A group of 30 dice are thrown. What is the probability that 5 of each of the values 1 , 2 , 3 , 4 , 5 , 6 appear?

Question

A group of 30 dice are thrown. What is the probability that 5 of each of the values 1 , 2 , 3 , 4 , 5 , 6 appear?

I solved the problem myself and got (30!)/(5!5!5!5!5!5!) as an answer, since you want 5 of 6 different values. However, when looking at the solutions provided by my professor, it says the answer is (30!)/(5!5!5!5!5!).

Answer 1

Just an alternate approach to solving this and how I would think about it.

You first put down the $1$'s in $5$ positions. There are $30\choose{5}$ ways to do this.

You next put down the $2$'s in $5$ positions. There are $25\choose{5}$ ways to do this.

You next put down the $3$'s in $5$ positions. There are $20\choose{5}$ ways to do this.

You next put down the $4$'s in $5$ positions. There are $15\choose{5}$ ways to do this.

You next put down the $5$'s in $5$ positions. There are $10\choose{5}$ ways to do this.

Finally, you put down the $6$'s in $5$ positions. There are $5\choose{5}$ ways to do this.

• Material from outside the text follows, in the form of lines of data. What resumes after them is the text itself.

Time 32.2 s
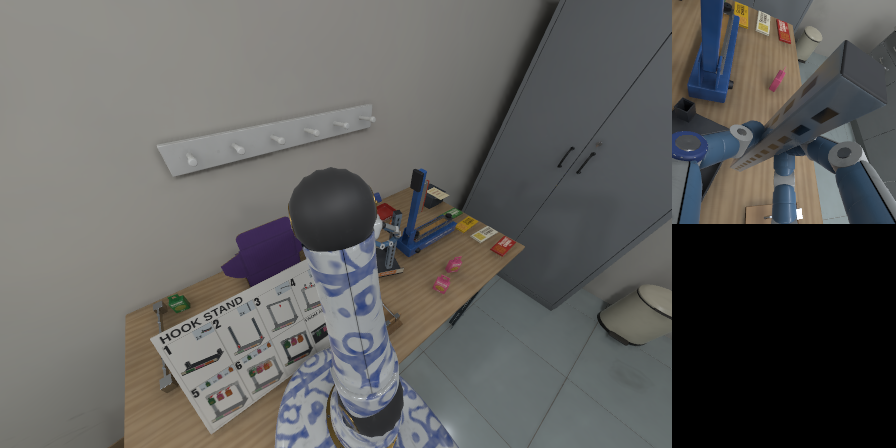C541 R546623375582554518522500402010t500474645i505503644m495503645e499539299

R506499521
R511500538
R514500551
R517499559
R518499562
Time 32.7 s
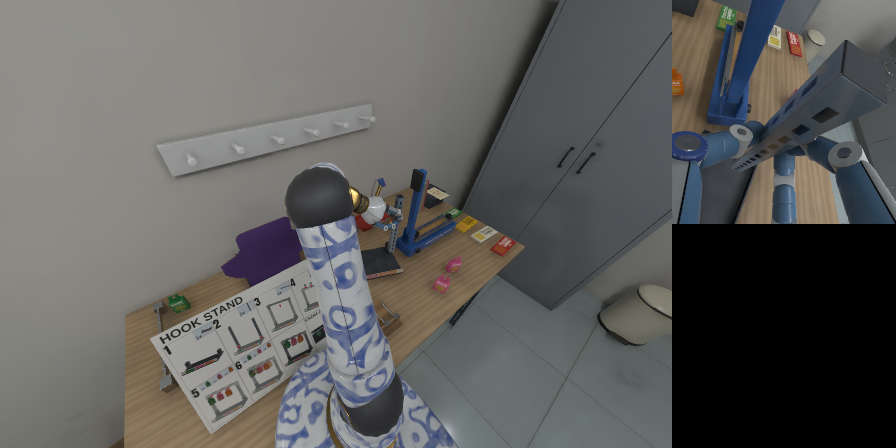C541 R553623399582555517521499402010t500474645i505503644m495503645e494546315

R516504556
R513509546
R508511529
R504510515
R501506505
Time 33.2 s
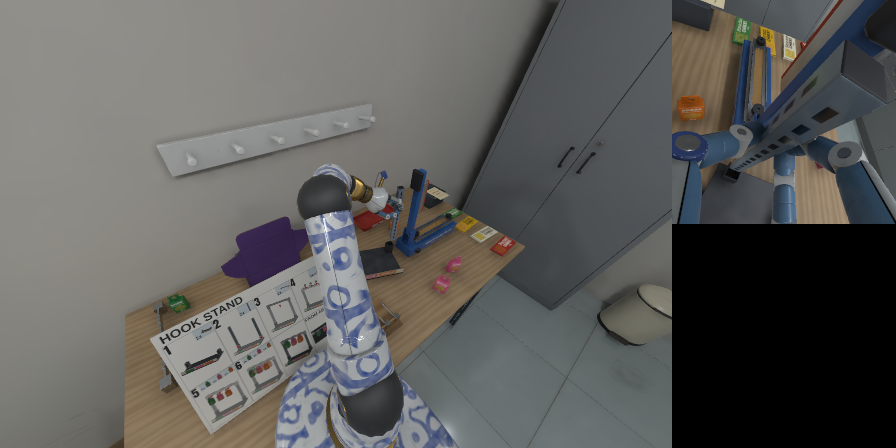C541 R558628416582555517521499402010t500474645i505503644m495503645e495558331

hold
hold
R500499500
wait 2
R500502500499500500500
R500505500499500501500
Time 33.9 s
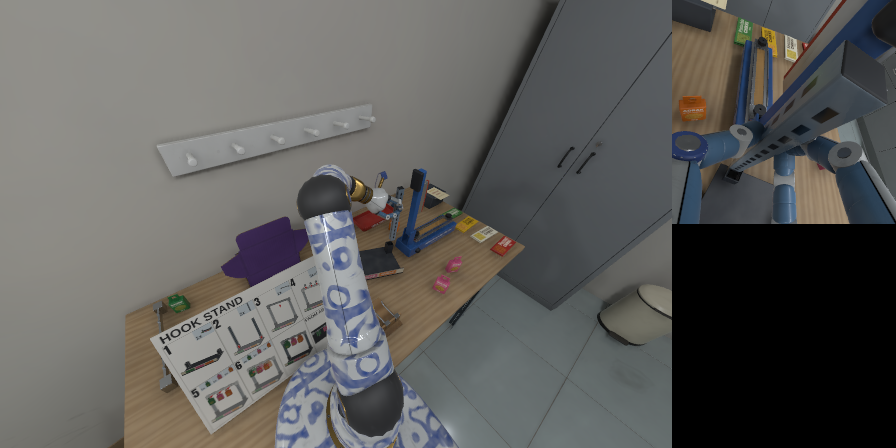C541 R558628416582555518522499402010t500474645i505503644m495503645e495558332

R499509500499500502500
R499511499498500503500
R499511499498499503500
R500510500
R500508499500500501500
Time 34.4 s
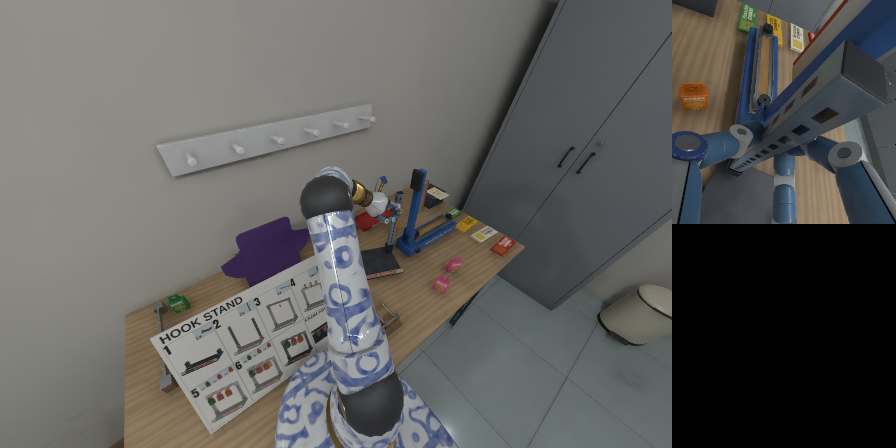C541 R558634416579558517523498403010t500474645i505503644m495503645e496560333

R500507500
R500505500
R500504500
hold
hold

Multiplying all these together, you get $\approx 8.88\cdot10^{19}$ which is the same thing you'd get from doing $$\frac{30!}{(5!)^6}$$

Then multiply by $\frac{1}{6}^{30}$, since there is a probability of $\frac{1}{6}$ that a given number gets put in a given slot, to get

$${\frac{30!}{(5!)^6}\cdot\frac{1}{6}}^{30}\approx 4.02\cdot10^{-4}$$

Answer 2

Here's a simpler way of looking at this problem. There are $6^{30}$ possibilities. To count he favorable ones, treat the rolls as 30 characters that can be rearranged: 111112222233333...66666

There are $30!/(5!)^6$ arrangements which leads us to our answer $30!/(5!^6\times6^{30})$.